J’ai été de pratiquement toutes les rencontres de consultations, au centre-ville et, aussi, dans les autres quartiers, pour encourager notre Ville à écouter ce que les citoyens avaient à dire et saluer le fait que la Ville consultait. J’ai aussi participé, depuis le début, au comité « Jasons centre-ville », aidant même à le mettre sur pied. Encore là, jamais au grand jamais la destruction de logements abordables au centre-ville (étant, par ailleurs, le secteur le plus densifié déjà de la Ville) au profit de résidences de huit étages n’a fait partie des objectifs de ce comité.

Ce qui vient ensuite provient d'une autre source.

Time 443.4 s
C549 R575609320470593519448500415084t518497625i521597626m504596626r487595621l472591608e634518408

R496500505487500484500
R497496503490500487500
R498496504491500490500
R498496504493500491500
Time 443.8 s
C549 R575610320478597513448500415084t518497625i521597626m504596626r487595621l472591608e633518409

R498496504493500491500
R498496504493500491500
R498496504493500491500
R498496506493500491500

Nous avions même décidé de tenir compte d’une donnée majeure : le fait qu’environ 3 500 personnes habitent ce secteur.

Or, dans les plans de la Ville de Saint-Hyacinthe, avec ses tours de six à huit étages, on ne tient aucunement compte des résidentes et des résidents ! Je le sais parce que je ne parle pas qu’en mon nom. J’ai fait ce que la Ville prétend faire depuis un an : j’ai consulté mes voisines, mes voisins. Beaucoup de personnes de la zone centre-ville riveraine. Et elles n’en veulent pas.

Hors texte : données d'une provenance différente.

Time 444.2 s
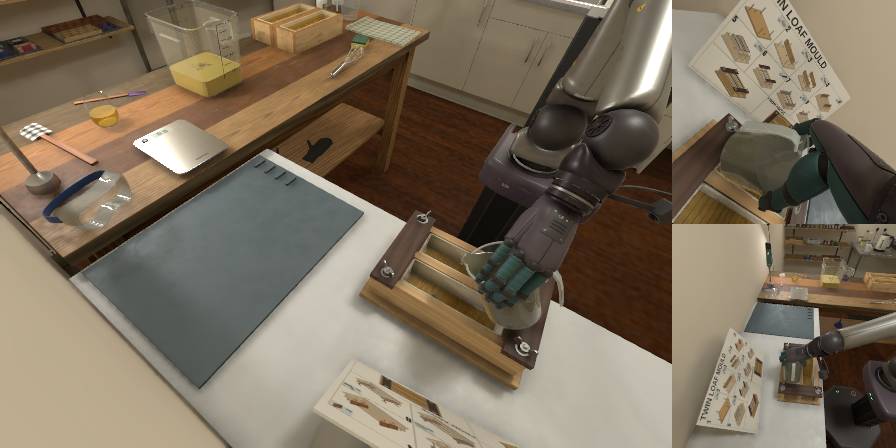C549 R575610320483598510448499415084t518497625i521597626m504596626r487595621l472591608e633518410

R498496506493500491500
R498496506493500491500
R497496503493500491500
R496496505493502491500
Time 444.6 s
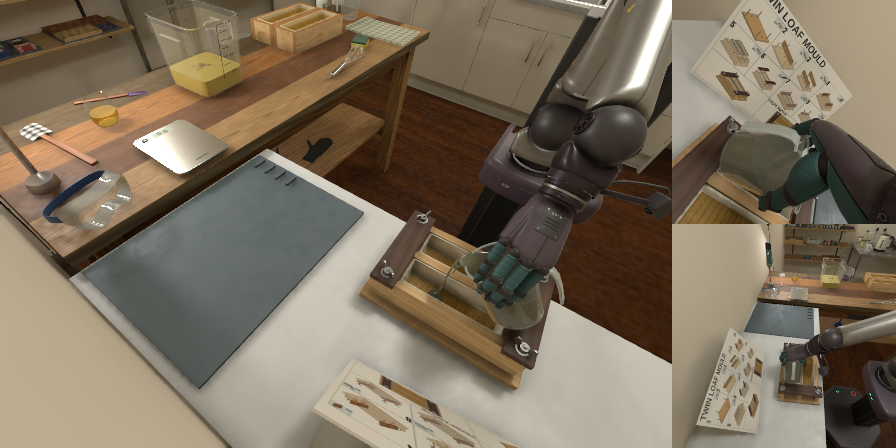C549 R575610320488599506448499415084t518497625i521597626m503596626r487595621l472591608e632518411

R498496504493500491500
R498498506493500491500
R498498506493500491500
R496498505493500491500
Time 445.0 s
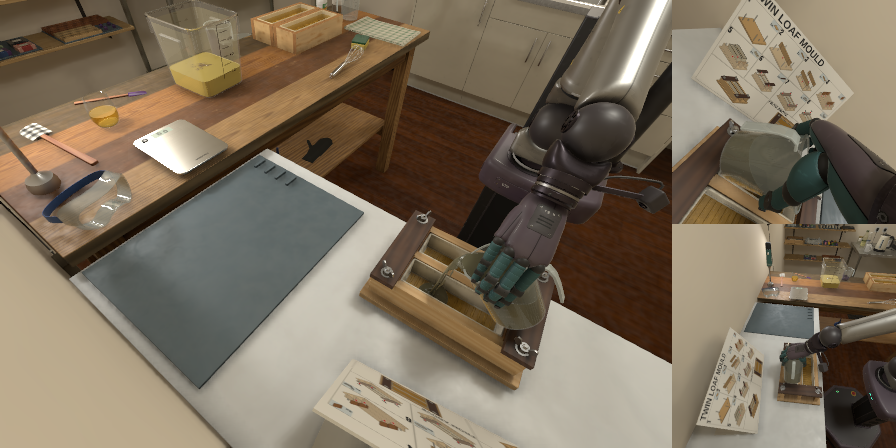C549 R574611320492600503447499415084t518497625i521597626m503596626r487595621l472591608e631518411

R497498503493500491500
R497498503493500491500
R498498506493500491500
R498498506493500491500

Alors, quand la direction et le conseil de la Ville tentent de nous faire avaler que c’est nous, les citoyennes et citoyens, qui voulons des tours, ça ne passe pas. Que la direction et le conseil de la Ville tentent de nous faire avaler que ce sont encore les citoyennes et citoyens qui voulaient de ce projet spécifique de promenade : c’est encore faux. Vous pouvez relire à votre guise les mémoires déposés lors de la consultation de la promenade, nulle part vous y trouverez que les citoyens souhaitent une promenade de 33 millions.

Cette promenade, on cherche à nous l’imposer, arguant que c’est nous qui la voulons ainsi, alors que la Ville n’a pas les moyens financiers et, pire, qu’elle se sert du prix astronomique de sa réalisation afin de nous faire avaler les odieuses tours de six à huit étages devant être financées par le secteur privé. Tout cela en gardant le silence le plus complet sur une autre manœuvre de la Ville qui est complètement passée inaperçue : la légalisation des stationnements publics, créés par la Ville dans l’ensemble du centre-ville de Saint-Hyacinthe.

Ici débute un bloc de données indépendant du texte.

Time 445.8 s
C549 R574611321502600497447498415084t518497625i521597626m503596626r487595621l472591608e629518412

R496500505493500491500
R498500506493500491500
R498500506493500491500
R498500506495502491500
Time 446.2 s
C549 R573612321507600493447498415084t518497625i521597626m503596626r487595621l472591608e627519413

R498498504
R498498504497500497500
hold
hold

Je me souviens d’un registre gagné, et qu’un référendum municipal, portant sur le changement de zonage de résidentiel à stationnement public, devait être tenu un certain 9 juillet 2017. Les citoyennes et citoyens du centre-ville avaient cherché à protéger les trois résidences et leurs locataires de l’éviction et de la perte de logements abordables au centre-ville. Devant l’opposition citoyenne, la Ville avait fait le choix de retirer sa propre demande de changement de zonage, ce qui a fait s’effondrer le processus d’approbation référendaire prévu.

Or, le 17 décembre dernier, la Ville a encore réussi à se soustraire à l’exercice démocratique : elle a profité des règlements de modifications au plan d’urbanisme pour régler une bonne fois pour toutes la question des stationnements illégaux en zone résidentielle. C’est un bon « tour », je dois l’admettre.

Pas de quartier pour la démocratie. Pas de quartier pour le centre-ville.

J’espérais vraiment plus de ma Ville qui s’était engagée, au printemps dernier, dans ses chantiers mobilisateurs 2018-2021, à « Définir et déployer une vision partagée du centre-ville ».